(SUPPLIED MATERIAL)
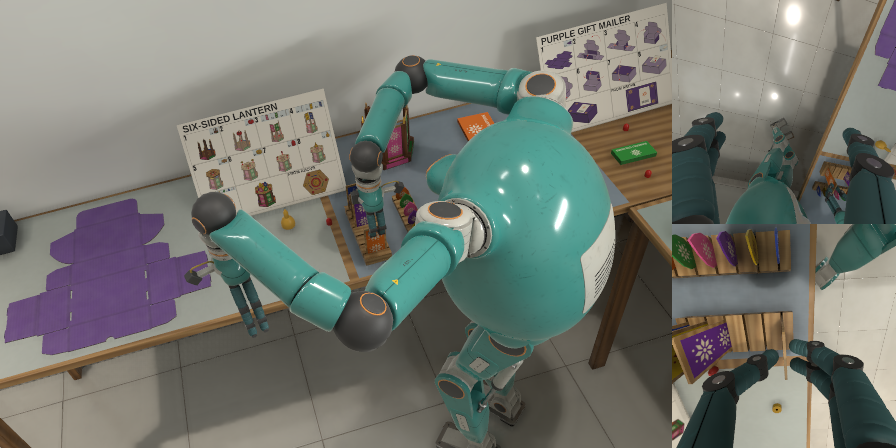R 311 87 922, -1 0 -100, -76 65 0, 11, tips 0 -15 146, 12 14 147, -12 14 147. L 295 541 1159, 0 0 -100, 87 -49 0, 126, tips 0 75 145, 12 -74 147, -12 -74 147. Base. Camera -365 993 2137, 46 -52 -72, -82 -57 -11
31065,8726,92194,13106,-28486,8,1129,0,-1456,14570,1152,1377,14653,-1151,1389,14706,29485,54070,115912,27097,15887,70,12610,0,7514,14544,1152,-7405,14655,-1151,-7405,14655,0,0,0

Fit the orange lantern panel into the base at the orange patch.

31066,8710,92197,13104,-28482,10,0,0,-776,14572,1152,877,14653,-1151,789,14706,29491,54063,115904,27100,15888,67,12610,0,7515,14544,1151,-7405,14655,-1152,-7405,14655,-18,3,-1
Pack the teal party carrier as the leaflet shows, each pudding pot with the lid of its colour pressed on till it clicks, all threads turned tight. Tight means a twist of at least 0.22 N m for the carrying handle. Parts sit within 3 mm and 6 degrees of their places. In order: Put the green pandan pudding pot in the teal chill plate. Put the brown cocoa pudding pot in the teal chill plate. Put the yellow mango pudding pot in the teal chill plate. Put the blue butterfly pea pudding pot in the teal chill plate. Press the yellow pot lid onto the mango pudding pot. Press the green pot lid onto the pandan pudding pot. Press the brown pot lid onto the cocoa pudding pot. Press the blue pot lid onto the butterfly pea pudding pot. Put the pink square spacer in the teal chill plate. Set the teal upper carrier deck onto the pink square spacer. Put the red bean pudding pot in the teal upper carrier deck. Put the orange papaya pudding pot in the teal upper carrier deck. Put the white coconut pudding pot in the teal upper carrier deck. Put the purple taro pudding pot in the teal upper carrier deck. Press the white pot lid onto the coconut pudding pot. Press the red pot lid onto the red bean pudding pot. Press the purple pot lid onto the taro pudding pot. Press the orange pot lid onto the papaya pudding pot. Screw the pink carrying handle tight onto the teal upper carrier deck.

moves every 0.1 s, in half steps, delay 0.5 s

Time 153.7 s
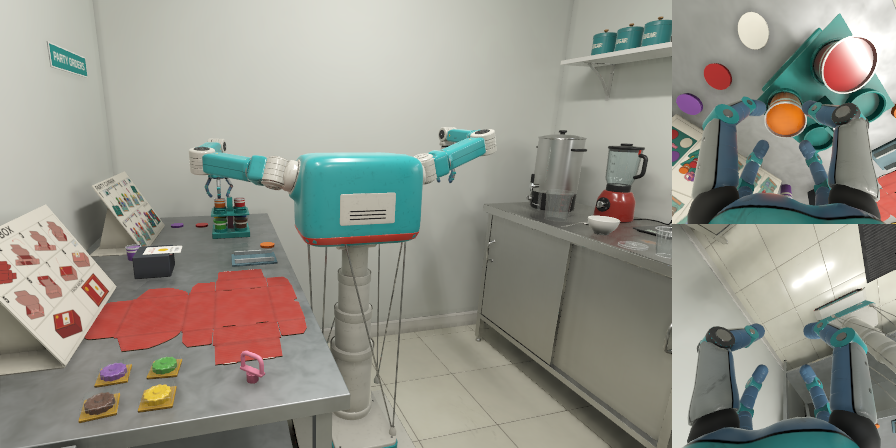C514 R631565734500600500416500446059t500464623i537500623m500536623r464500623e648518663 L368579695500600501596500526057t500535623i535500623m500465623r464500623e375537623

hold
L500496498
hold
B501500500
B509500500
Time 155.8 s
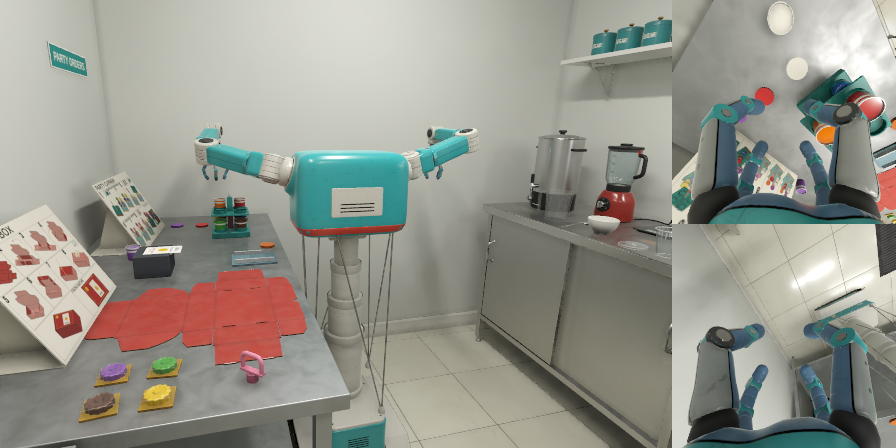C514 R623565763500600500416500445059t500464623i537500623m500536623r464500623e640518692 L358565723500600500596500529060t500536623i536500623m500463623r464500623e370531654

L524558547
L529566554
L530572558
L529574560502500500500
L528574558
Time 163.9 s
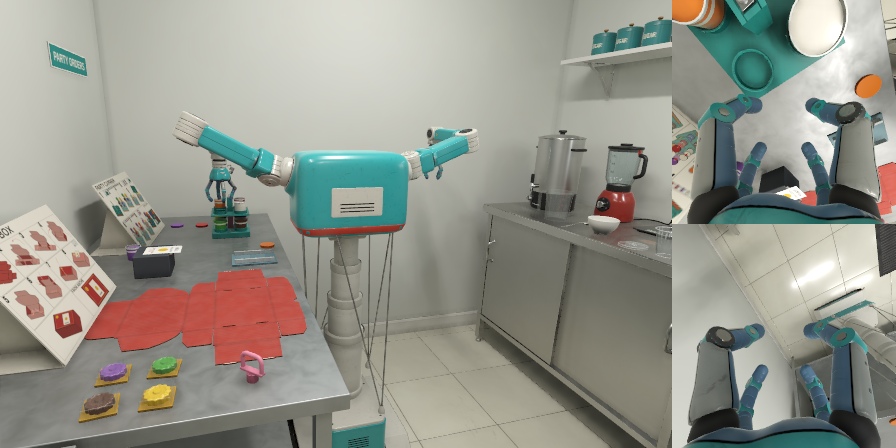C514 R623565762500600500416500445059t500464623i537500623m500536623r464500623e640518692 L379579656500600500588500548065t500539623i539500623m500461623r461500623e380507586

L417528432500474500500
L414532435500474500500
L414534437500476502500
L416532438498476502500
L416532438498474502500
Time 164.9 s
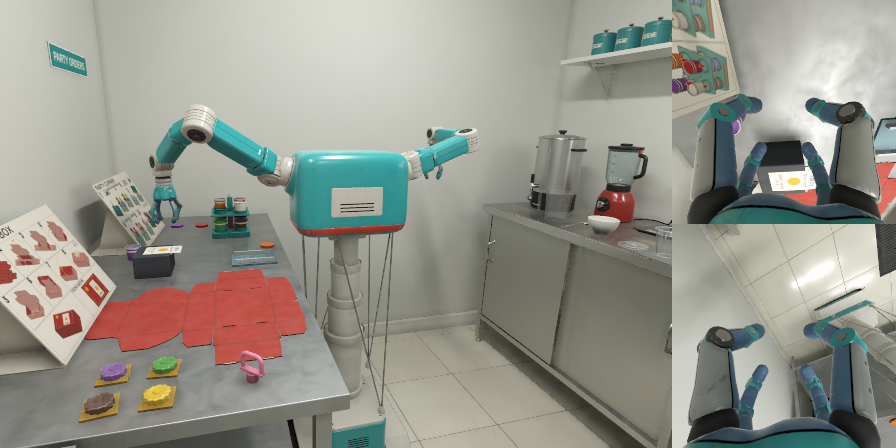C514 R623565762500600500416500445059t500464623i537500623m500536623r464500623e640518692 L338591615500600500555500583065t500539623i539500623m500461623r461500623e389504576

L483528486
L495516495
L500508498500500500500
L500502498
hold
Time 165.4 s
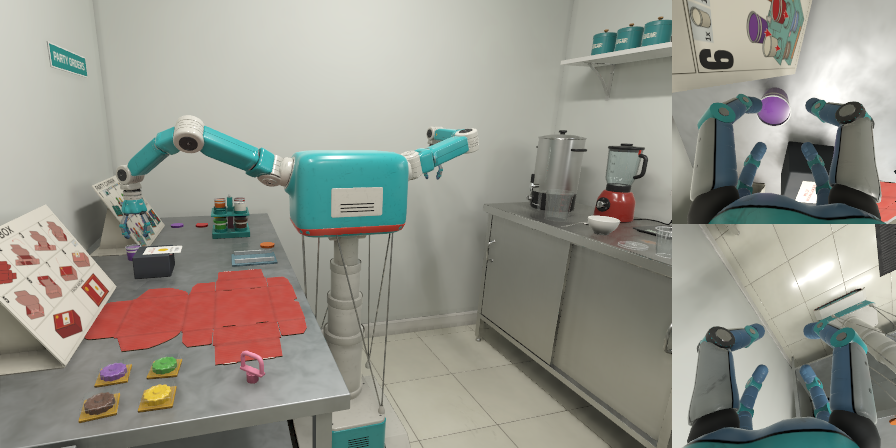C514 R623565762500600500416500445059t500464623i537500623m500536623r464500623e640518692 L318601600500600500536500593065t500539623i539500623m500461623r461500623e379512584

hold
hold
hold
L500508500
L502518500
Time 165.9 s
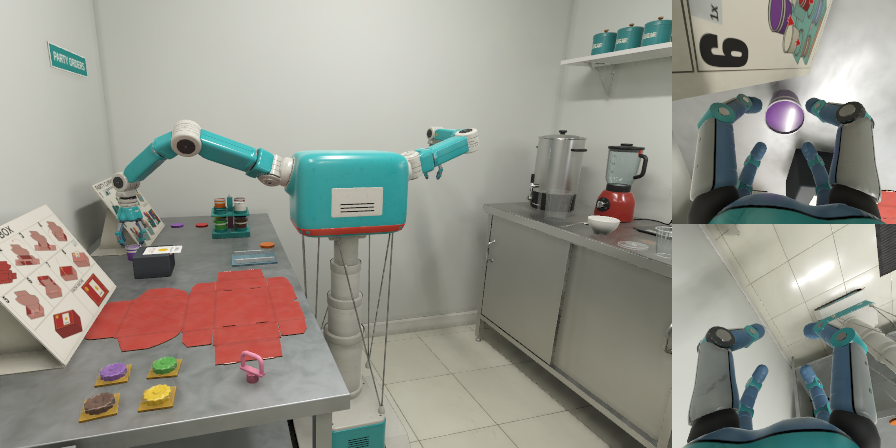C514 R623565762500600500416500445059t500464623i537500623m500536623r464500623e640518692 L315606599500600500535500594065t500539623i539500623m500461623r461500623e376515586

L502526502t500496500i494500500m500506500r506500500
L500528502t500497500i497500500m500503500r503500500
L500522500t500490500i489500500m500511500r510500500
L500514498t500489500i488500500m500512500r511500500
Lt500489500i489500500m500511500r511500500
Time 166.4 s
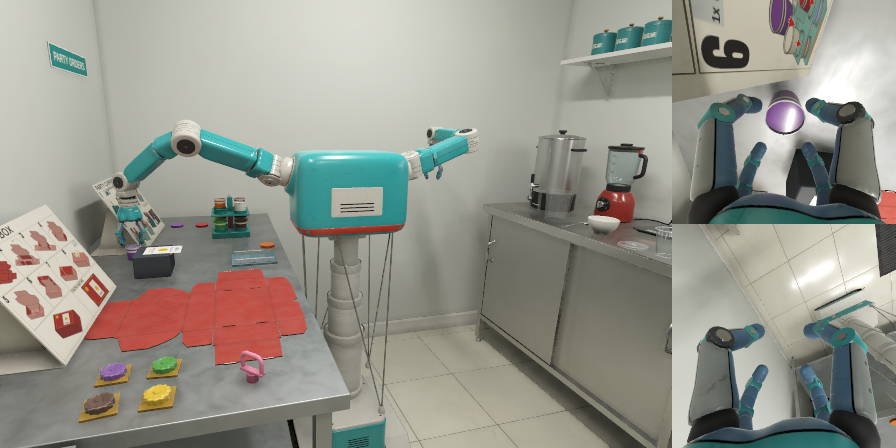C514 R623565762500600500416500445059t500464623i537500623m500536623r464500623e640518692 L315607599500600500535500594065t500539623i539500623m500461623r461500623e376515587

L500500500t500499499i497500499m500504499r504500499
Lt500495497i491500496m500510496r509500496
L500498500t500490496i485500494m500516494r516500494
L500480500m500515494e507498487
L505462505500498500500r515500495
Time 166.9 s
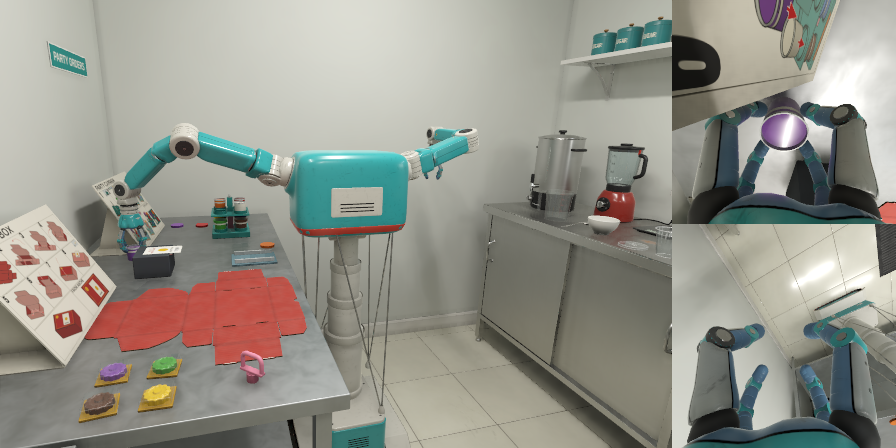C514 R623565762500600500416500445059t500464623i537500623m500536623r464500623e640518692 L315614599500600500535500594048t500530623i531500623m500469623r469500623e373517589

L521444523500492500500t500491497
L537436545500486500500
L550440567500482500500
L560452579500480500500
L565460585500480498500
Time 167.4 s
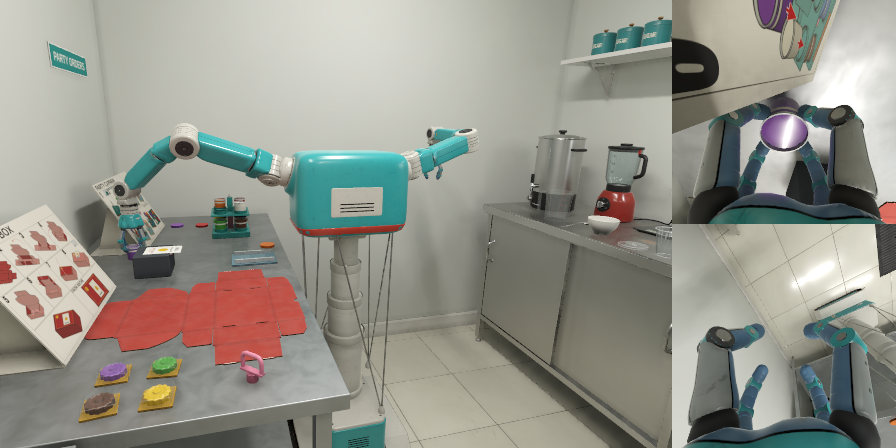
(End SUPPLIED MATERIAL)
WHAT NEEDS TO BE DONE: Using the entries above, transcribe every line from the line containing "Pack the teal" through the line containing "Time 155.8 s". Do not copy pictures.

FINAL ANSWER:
Pack the teal party carrier as the leaflet shows, each pudding pot with the lid of its colour pressed on till it clicks, all threads turned tight. Tight means a twist of at least 0.22 N m for the carrying handle. Parts sit within 3 mm and 6 degrees of their places. In order: Put the green pandan pudding pot in the teal chill plate. Put the brown cocoa pudding pot in the teal chill plate. Put the yellow mango pudding pot in the teal chill plate. Put the blue butterfly pea pudding pot in the teal chill plate. Press the yellow pot lid onto the mango pudding pot. Press the green pot lid onto the pandan pudding pot. Press the brown pot lid onto the cocoa pudding pot. Press the blue pot lid onto the butterfly pea pudding pot. Put the pink square spacer in the teal chill plate. Set the teal upper carrier deck onto the pink square spacer. Put the red bean pudding pot in the teal upper carrier deck. Put the orange papaya pudding pot in the teal upper carrier deck. Put the white coconut pudding pot in the teal upper carrier deck. Put the purple taro pudding pot in the teal upper carrier deck. Press the white pot lid onto the coconut pudding pot. Press the red pot lid onto the red bean pudding pot. Press the purple pot lid onto the taro pudding pot. Press the orange pot lid onto the papaya pudding pot. Screw the pink carrying handle tight onto the teal upper carrier deck.

moves every 0.1 s, in half steps, delay 0.5 s

Time 153.7 s
C514 R631565734500600500416500446059t500464623i537500623m500536623r464500623e648518663 L368579695500600501596500526057t500535623i535500623m500465623r464500623e375537623

hold
L500496498
hold
B501500500
B509500500
Time 155.8 s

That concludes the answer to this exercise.